Wage inequality will lead to retirement inequality, Urban Institute finds, adversely affecting lower-income individuals in particular.
The uber-liberal think tank took a hard look at the issue, noting that, “People who experience high wage inequality during their working years are likely to experience high retirement income inequality, because Social Security benefits are tied to lifetime earnings, and people’s ability to save for retirement depends on how much they earn.”
Although wage inequality has thankfully slowed in recent years, the forces driving it persist, the authors claim, and a higher minimum wage would mitigate, but not eliminate, its effects.
“The investigators project wage inequality based on recent trends in the growth of the education premium—the hourly wage gap between college-educated workers and those with less education—which has been one of the most significant and persistent drivers of wage inequality.”
The results show that the effects of rising wage inequality reverberate into retirement. If the hourly wage gap between college and high school graduates continues to grow, projections reveal the following for people ages 67 to 75, according to the Institute:
- Lifetime earnings in the top fifth of the distribution would rise 2 percent in 2045, 5 percent in 2065, and 8 percent in 2085, relative to projected levels under the baseline when the education premium does not change.
- Annual retirement incomes in the top fifth of the lifetime earnings distribution would rise 3 percent in 2045, 5 percent in 2065, and 7 percent in 2085.
- In the bottom fifth of the distribution, lifetime earnings would fall 2 percent in 2045, 5 percent in 2065, and 9 percent in 2085.

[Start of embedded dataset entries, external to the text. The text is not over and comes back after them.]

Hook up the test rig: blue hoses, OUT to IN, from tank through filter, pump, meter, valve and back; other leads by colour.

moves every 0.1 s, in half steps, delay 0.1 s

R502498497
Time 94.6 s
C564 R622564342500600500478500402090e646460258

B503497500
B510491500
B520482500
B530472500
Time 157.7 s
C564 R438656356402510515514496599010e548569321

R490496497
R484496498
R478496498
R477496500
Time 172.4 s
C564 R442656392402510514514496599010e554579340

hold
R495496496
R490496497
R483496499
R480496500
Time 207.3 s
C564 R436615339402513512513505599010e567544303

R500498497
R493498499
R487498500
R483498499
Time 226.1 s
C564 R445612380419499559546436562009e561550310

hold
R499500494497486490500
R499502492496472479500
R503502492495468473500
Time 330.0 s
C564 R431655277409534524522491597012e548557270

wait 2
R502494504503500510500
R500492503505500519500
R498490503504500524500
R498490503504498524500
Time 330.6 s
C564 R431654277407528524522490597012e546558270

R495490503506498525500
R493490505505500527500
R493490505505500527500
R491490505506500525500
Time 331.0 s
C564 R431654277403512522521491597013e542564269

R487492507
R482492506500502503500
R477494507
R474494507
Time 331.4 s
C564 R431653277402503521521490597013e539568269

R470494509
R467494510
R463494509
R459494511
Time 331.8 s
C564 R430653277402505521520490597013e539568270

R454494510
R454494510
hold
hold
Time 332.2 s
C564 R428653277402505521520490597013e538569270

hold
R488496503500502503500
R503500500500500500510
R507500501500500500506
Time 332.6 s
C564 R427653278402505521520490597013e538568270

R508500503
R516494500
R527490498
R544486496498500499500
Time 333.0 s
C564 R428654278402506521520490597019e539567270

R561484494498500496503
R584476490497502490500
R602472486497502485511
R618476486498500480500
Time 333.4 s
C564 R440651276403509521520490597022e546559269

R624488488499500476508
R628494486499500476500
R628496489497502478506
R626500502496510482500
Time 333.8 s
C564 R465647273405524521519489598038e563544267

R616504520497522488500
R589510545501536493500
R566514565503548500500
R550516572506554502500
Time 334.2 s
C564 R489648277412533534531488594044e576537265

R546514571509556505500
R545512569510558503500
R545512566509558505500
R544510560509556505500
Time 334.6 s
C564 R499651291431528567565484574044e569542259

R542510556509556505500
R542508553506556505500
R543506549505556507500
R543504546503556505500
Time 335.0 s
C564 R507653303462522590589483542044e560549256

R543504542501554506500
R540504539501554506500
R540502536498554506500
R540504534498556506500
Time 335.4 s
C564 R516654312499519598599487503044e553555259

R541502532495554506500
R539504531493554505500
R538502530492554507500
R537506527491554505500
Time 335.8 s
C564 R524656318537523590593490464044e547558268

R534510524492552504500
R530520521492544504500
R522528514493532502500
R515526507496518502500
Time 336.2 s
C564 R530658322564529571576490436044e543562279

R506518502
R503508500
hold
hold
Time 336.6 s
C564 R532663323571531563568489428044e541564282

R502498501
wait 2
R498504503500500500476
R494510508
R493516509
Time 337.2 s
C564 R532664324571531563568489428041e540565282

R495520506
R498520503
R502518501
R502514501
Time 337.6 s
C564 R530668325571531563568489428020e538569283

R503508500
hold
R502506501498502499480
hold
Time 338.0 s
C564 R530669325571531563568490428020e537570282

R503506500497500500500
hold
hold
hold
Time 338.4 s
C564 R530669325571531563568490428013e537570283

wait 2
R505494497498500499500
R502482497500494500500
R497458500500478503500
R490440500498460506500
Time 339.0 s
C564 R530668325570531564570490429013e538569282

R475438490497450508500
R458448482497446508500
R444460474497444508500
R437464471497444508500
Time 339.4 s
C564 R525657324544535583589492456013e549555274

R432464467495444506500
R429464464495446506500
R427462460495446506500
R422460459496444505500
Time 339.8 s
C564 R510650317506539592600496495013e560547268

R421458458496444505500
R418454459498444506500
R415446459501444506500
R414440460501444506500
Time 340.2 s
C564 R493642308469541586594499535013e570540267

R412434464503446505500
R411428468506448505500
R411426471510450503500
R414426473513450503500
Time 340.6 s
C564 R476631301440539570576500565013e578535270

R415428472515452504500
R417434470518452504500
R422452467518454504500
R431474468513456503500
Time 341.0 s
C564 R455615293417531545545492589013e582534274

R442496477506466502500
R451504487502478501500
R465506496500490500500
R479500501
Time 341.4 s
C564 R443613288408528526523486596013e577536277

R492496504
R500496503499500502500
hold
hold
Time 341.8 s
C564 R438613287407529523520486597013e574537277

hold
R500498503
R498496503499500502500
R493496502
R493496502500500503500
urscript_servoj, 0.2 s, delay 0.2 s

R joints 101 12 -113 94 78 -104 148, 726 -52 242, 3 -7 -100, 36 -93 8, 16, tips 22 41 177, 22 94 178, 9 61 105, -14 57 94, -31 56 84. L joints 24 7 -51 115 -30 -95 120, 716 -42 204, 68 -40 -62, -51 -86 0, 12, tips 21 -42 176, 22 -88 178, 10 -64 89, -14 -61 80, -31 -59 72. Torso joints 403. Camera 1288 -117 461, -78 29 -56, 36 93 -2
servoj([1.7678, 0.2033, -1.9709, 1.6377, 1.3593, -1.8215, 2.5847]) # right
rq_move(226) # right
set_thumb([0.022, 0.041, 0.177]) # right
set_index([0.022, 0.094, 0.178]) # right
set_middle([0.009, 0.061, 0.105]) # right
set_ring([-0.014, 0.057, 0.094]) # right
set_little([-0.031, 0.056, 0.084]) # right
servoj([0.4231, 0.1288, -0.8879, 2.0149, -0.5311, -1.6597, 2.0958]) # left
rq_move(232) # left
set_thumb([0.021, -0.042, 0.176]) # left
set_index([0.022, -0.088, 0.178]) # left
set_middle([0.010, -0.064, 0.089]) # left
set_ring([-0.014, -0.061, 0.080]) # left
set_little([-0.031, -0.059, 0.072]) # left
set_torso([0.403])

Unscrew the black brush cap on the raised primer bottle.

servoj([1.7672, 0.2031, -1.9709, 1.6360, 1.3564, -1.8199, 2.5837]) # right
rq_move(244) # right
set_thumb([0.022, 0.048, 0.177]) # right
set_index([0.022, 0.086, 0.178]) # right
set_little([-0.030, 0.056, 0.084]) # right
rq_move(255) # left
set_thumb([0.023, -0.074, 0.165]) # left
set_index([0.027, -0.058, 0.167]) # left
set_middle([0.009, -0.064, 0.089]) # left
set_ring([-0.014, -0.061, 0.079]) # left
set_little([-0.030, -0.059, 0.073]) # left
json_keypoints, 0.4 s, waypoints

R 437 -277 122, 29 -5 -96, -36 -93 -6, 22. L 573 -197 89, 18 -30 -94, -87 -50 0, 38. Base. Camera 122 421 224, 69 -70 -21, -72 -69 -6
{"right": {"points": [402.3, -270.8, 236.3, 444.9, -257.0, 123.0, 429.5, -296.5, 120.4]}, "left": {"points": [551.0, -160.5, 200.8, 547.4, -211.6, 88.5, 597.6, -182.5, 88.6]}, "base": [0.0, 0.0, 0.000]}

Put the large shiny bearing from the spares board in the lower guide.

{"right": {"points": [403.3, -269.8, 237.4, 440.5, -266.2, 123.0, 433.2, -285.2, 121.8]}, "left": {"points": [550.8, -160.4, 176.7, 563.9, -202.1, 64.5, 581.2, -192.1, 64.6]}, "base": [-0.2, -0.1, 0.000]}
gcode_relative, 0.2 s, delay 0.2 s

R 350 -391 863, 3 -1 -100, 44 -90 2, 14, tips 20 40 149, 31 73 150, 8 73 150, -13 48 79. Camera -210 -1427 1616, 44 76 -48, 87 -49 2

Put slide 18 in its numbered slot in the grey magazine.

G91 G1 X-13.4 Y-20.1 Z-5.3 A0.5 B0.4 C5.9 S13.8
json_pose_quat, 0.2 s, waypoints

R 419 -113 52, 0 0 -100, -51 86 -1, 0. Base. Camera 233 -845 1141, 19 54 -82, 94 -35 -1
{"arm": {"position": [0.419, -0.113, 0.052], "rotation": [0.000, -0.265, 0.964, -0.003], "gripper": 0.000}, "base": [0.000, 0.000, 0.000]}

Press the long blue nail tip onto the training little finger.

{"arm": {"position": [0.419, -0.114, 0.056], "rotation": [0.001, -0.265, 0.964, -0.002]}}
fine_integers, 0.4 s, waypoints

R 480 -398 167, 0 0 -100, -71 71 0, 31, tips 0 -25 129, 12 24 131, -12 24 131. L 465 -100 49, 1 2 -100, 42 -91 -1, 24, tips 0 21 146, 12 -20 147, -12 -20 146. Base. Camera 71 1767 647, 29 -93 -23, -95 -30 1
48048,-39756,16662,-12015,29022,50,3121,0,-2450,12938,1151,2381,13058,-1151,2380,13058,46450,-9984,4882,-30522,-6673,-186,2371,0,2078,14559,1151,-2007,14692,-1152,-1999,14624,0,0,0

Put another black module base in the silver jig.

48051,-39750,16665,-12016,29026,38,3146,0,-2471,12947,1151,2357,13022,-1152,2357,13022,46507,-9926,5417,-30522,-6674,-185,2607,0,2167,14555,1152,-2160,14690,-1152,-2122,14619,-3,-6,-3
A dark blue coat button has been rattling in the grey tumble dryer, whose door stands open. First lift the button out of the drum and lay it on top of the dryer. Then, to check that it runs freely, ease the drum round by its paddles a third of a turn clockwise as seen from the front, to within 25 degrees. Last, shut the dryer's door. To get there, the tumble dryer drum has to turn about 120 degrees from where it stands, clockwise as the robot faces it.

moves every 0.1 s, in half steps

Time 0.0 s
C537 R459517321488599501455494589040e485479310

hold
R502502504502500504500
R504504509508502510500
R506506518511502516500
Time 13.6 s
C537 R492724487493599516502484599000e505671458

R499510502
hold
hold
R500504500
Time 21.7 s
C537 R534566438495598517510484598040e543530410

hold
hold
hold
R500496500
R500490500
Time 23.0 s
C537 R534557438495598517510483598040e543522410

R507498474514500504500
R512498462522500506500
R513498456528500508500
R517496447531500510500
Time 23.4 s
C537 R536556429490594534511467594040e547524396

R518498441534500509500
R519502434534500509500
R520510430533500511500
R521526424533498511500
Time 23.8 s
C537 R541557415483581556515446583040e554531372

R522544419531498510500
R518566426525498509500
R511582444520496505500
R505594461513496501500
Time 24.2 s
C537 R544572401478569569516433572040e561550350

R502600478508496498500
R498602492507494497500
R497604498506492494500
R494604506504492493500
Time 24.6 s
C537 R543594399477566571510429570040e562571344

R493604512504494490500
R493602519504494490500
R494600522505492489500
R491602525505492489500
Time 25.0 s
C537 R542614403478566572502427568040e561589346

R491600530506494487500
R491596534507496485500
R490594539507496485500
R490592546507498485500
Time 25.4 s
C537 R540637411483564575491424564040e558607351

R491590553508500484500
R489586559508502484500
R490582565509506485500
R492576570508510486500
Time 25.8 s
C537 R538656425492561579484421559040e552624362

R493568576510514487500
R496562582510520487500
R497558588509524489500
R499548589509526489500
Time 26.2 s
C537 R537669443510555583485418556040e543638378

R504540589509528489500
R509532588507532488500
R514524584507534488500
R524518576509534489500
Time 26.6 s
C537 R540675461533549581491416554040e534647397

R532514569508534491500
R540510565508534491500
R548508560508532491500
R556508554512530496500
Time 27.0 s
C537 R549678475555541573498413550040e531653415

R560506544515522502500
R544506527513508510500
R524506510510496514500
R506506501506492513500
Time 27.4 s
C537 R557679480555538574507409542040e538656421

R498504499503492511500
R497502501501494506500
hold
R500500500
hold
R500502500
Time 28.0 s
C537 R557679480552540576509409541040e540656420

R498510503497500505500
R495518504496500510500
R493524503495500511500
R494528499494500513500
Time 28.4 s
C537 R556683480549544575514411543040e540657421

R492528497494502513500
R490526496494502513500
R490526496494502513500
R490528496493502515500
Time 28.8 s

- Annual retirement incomes in the bottom fifth of the lifetime earnings distribution would fall 3 percent in 2045, 6 percent in 2065, and 13 percent in 2085. These losses exceed the percentage decline in lifetime earnings, despite Social Security’s progressive benefit formula that replaces a larger share of preretirement earnings for people with limited lifetime earnings than for those with more lifetime earnings.
- The inequality of retirement income would rise over time, pushing the Gini coefficient .03 points higher than under the baseline in 2085.